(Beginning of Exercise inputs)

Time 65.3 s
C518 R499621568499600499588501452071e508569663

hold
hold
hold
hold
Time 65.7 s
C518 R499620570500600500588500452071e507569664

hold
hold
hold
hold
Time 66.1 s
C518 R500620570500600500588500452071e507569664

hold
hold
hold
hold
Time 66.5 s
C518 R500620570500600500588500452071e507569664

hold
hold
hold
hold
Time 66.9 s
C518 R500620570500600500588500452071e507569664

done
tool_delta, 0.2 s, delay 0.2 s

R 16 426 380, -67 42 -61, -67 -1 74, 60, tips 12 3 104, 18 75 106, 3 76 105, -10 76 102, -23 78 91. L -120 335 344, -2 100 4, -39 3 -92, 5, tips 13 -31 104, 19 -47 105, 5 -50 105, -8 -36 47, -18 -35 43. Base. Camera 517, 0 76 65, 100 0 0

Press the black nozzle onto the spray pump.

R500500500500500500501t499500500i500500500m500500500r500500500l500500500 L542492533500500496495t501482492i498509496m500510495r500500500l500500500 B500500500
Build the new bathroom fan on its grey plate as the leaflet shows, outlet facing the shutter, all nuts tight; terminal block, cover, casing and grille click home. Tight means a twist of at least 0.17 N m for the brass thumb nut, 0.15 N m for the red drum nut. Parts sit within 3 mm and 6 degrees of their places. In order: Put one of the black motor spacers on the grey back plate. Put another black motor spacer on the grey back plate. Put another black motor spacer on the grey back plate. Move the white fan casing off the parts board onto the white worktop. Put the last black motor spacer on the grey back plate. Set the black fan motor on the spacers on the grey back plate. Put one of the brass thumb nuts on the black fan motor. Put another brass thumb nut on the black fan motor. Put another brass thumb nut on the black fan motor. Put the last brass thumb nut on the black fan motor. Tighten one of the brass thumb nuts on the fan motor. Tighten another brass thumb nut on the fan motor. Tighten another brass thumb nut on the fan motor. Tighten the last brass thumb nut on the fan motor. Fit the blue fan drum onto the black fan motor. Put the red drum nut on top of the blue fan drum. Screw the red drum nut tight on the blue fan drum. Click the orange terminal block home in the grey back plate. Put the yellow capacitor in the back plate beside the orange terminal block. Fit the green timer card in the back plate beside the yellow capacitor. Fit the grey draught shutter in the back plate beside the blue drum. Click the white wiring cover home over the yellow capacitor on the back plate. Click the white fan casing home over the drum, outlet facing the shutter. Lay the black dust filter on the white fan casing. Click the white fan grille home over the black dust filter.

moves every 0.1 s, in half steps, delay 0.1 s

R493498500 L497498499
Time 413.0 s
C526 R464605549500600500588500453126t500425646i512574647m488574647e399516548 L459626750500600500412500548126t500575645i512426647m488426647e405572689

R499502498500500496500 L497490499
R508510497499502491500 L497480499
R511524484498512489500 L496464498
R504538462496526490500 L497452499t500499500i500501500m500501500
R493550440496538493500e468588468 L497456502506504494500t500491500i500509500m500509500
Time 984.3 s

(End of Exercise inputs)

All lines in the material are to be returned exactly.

Time 65.3 s
C518 R499621568499600499588501452071e508569663

hold
hold
hold
hold
Time 65.7 s
C518 R499620570500600500588500452071e507569664

hold
hold
hold
hold
Time 66.1 s
C518 R500620570500600500588500452071e507569664

hold
hold
hold
hold
Time 66.5 s
C518 R500620570500600500588500452071e507569664

hold
hold
hold
hold
Time 66.9 s
C518 R500620570500600500588500452071e507569664

done
tool_delta, 0.2 s, delay 0.2 s

R 16 426 380, -67 42 -61, -67 -1 74, 60, tips 12 3 104, 18 75 106, 3 76 105, -10 76 102, -23 78 91. L -120 335 344, -2 100 4, -39 3 -92, 5, tips 13 -31 104, 19 -47 105, 5 -50 105, -8 -36 47, -18 -35 43. Base. Camera 517, 0 76 65, 100 0 0

Press the black nozzle onto the spray pump.

R500500500500500500501t499500500i500500500m500500500r500500500l500500500 L542492533500500496495t501482492i498509496m500510495r500500500l500500500 B500500500
Build the new bathroom fan on its grey plate as the leaflet shows, outlet facing the shutter, all nuts tight; terminal block, cover, casing and grille click home. Tight means a twist of at least 0.17 N m for the brass thumb nut, 0.15 N m for the red drum nut. Parts sit within 3 mm and 6 degrees of their places. In order: Put one of the black motor spacers on the grey back plate. Put another black motor spacer on the grey back plate. Put another black motor spacer on the grey back plate. Move the white fan casing off the parts board onto the white worktop. Put the last black motor spacer on the grey back plate. Set the black fan motor on the spacers on the grey back plate. Put one of the brass thumb nuts on the black fan motor. Put another brass thumb nut on the black fan motor. Put another brass thumb nut on the black fan motor. Put the last brass thumb nut on the black fan motor. Tighten one of the brass thumb nuts on the fan motor. Tighten another brass thumb nut on the fan motor. Tighten another brass thumb nut on the fan motor. Tighten the last brass thumb nut on the fan motor. Fit the blue fan drum onto the black fan motor. Put the red drum nut on top of the blue fan drum. Screw the red drum nut tight on the blue fan drum. Click the orange terminal block home in the grey back plate. Put the yellow capacitor in the back plate beside the orange terminal block. Fit the green timer card in the back plate beside the yellow capacitor. Fit the grey draught shutter in the back plate beside the blue drum. Click the white wiring cover home over the yellow capacitor on the back plate. Click the white fan casing home over the drum, outlet facing the shutter. Lay the black dust filter on the white fan casing. Click the white fan grille home over the black dust filter.

moves every 0.1 s, in half steps, delay 0.1 s

R493498500 L497498499
Time 413.0 s
C526 R464605549500600500588500453126t500425646i512574647m488574647e399516548 L459626750500600500412500548126t500575645i512426647m488426647e405572689

R499502498500500496500 L497490499
R508510497499502491500 L497480499
R511524484498512489500 L496464498
R504538462496526490500 L497452499t500499500i500501500m500501500
R493550440496538493500e468588468 L497456502506504494500t500491500i500509500m500509500
Time 984.3 s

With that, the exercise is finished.